ПАВЛИК МОРОЗОВ Губарев Виталий Георгиевич

Дед Серёга — высокий, кряжистый, голова седая, лицо в глубоких морщинах. Ходил дед, опираясь на палку, чуть сутулясь, но, как старый дуб, который глубоко в землю пускает корни, он ещё крепко держался на поверхности.

Иной раз, подвыпив, дед Серёга поучал внука сипловатым весёлым голоском:

— Ты, Пашка, знай: ежели ты не подомнёшь соседа, так он тебя подомнёт! Учись так жить, чтобы не ты на соседа, а сосед на тебя работал! Жизнь так устроена, что человек человеку волк!

— Да нет же, дедуня, — посмеивался Павел, — не прав ты! Человек человеку не волк, а друг!

Надо так жить, чтобы не одному тебе, а всем хорошо было…

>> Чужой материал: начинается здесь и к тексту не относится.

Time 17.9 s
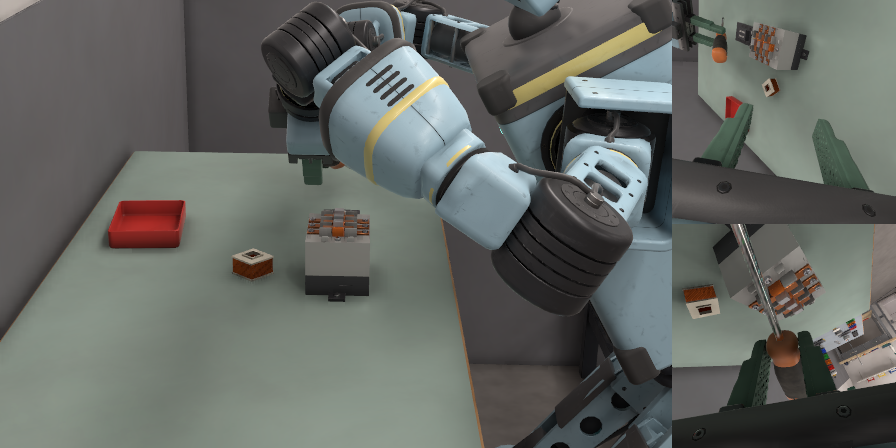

Иногда в разговор вмешивался богатый сосед Арсений Игнатьевич Кулуканов. Он заходил к Морозовым, как говаривал, «на огонёк» и всегда приносил водку. Только не «огонёк» притягивал Кулуканова: отец Павла, Трофим Морозов, был председатель сельского совета.

А от председателя многое зависит: какой налог платить, сколько хлеба сдавать государству. Богатей Арсений Игнатьевич Кулуканов в списках сельсовета числился не кулаком, а бедняком и потому имел всяческие льготы. Вот почему так частенько захаживал он в избу Морозовых. Выпив стопку и крякнув, Арсений Игнатьевич вытирал ладонью губы, седую бородку и ласково улыбался Павлу:

— Эх, Пашутка, ты помни: каждый за себя, один бог за всех! Бывает, иду по деревне к слышу, как люди за спиной шепчут: кровопиец.

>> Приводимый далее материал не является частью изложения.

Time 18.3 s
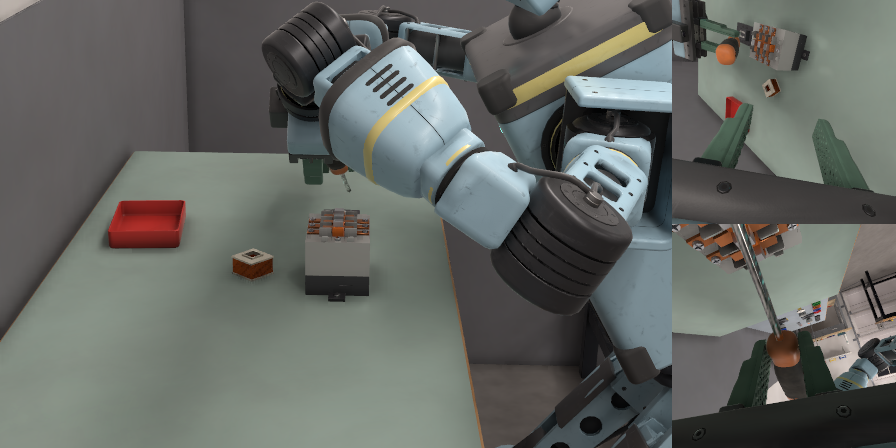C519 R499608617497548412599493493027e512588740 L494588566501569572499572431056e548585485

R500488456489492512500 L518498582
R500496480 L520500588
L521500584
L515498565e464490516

А мне наплевать, я живу по-божески: нищему подам корочку и батраков накормлю — тех, что на меня работают.

Тринадцатилетний Павел, русоволосый, худощавый, с большими карими глазами, сидел за столом, положив подбородок на ладони.

Рядом с ним — восьмилетний брат Федя. Он преданно любит старшего брата, во всём старается подражать ему: ведь Пашка уже пионер!

Вот и сейчас он смотрит выжидательно на Пашку, широко открыв такие же, как у него, карие глаза. Павел молчит, обдумывая, что ответить.

— Надо так сделать, Арсений Игнатьевич, — наконец, говорит он, вздыхая, — чтобы нищих и батраков совсем не было…

— Чтобы совсем не было… — слабо, словно эхо, повторил Федя.

Кулуканов рассмеялся.

— Да как же это сделать, Пашутка? Ведь на батраках мир держится!

— А надо, чтобы все в колхозе жили!

— Вот как! — вздрогнул Кулуканов. — Да кто же это сказал тебе?

— Зоя Александровна.

— Учителка ваша? Комсомолка? Ты поменьше слушай её! Да в колхозе все горло друг дружке перегрызут. Твой-то дед правду говорит:

«Человек человеку волк! Своя рубашка ближе к телу!»

— Зоя Александровна справедливая!..

— Ты помолчи! — недовольно качнул головой отец. Он сидел с красными от выпитого вина глазами. В рыжих усах запутались хлебные крошки. — Яйца кур не учат! Мал он, зелен, Арсений Игнатьевич, вырастет — поумнеет…

За столом зашевелился длинный, как жердь, двадцатилетний Данила— двоюродный брат Павла (жил он в соседней избе вместе с дедом Серёгой, но ни одной выпивки у Трофима не пропускал).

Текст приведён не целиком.